Matrix Multiplication with Layer Normalization Example
This example demonstrates how to implement a fused matrix multiplication and layer normalization operation using Helion.
Imports
from __future__ import annotations
import torch
import torch.nn.functional as F
import helion
from helion._testing import run_example
import helion.language as hl
MatMul-LayerNorm Kernel
static_shapes=True gives a performance boost for matmuls
@helion.kernel(static_shapes=True)
def matmul_layernorm(
x: torch.Tensor, y: torch.Tensor, weight: torch.Tensor, bias: torch.Tensor
) -> torch.Tensor:
"""
Performs matrix multiplication followed by layer normalization.
Args:
x: First input tensor of shape [M, K]
y: Second input tensor of shape [K, N]
weight: Layer normalization weight parameter of shape [N]
bias: Layer normalization bias parameter of shape [N]
Returns:
Output tensor of shape [M, N] containing the result of matrix multiplication followed by layer normalization
"""
m, k = x.size()
k2 = y.size(0)
n = hl.register_reduction_dim(y.size(1))
assert k == k2, f"size mismatch {k} != {k2}"
assert weight.size(0) == n, f"weight size mismatch {weight.size(0)} != {n}"
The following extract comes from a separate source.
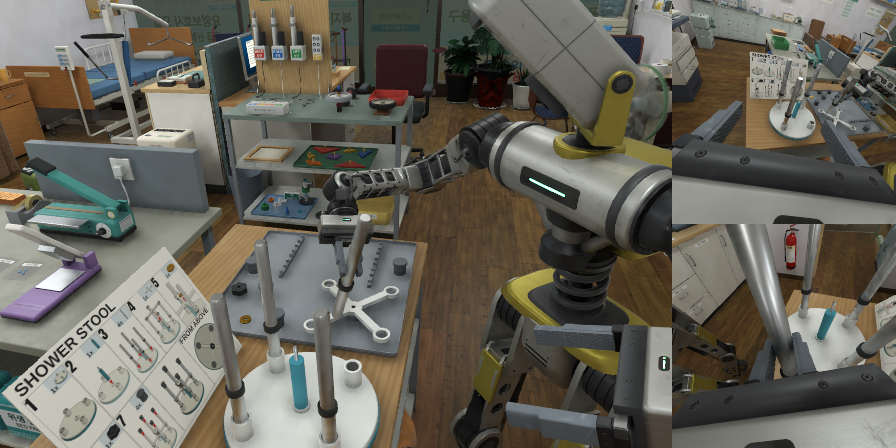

assert bias.size(0) == n, f"bias size mismatch {bias.size(0)} != {n}"
out = torch.empty(
[m, n], dtype=torch.promote_types(x.dtype, y.dtype), device=x.device
)
for tile_m in hl.tile(m):
acc = hl.zeros([tile_m, n], dtype=torch.float32)
for tile_k in hl.tile(k):
mm = torch.matmul(x[tile_m, tile_k], y[tile_k, :])
acc = acc + mm
eps = 1e-5
var, mean = torch.var_mean(acc, dim=-1, keepdim=True, correction=0)
normalized = (acc - mean) * torch.rsqrt(var + eps)
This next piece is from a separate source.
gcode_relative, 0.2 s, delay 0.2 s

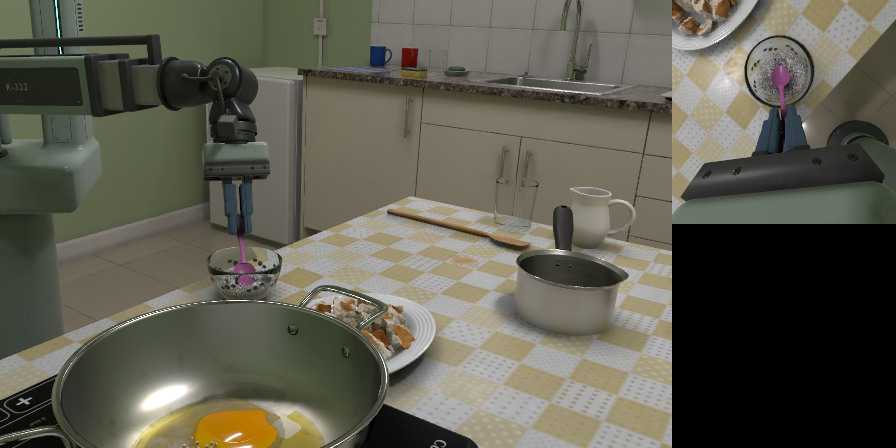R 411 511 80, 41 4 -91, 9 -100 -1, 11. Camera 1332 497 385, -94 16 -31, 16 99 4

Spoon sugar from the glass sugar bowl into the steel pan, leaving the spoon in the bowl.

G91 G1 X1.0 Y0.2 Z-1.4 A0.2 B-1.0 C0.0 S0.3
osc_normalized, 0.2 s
acc = normalized * (weight[:].to(torch.float32)) + (bias[:].to(torch.float32))
out[tile_m, :] = acc
return out
Reference Implementation
def matmul_layernorm_pytorch(
x: torch.Tensor, y: torch.Tensor, weight: torch.Tensor, bias: torch.Tensor
) -> torch.Tensor:
"""
PyTorch reference implementation of matrix multiplication followed by layer normalization.
Args:
x: First input tensor of shape [M, K]
y: Second input tensor of shape [K, N]
weight: Layer normalization weight parameter of shape [N]
bias: Layer normalization bias parameter of shape [N]
Returns:
Output tensor of shape [M, N] containing the result of matrix multiplication followed by layer normalization
"""
matmul_out = torch.matmul(x, y)
ln_out = F.layer_norm(
matmul_out.to(torch.float32),
normalized_shape=(matmul_out.shape[-1],),
weight=weight.to(torch.float32),
bias=bias.to(torch.float32),
)
return ln_out.to(torch.promote_types(x.dtype, y.dtype))
Verification Function
def check(m: int, k: int, n: int) -> None:
"""
Verify the matmul_layernorm kernel implementation against the PyTorch reference implementation.
Args:
m: First dimension of the first matrix
k: Second dimension of the first matrix / First dimension of the second matrix
n: Second dimension of the second matrix
"""
x = torch.randn([m, k], device="cuda", dtype=torch.float16)
y = torch.randn([k, n], device="cuda", dtype=torch.float16)
weight = torch.randn([n], device="cuda", dtype=torch.float16)
bias = torch.randn([n], device="cuda", dtype=torch.float16)
run_example(matmul_layernorm, matmul_layernorm_pytorch, (x, y, weight, bias))
Main Function
def main() -> None:
"""
Main entry point that runs the matmul_layernorm kernel verification with different matrix sizes.
Tests with two configurations:
- 32x64 * 64x200
- 128x256 * 256x400
"""
# TODO(yf225): n=64 or 128 throws error, need to investigate
# check(32, 64, 64)
# check(32, 64, 128)
check(32, 64, 200)
check(128, 256, 400)
if __name__ == "__main__":
main()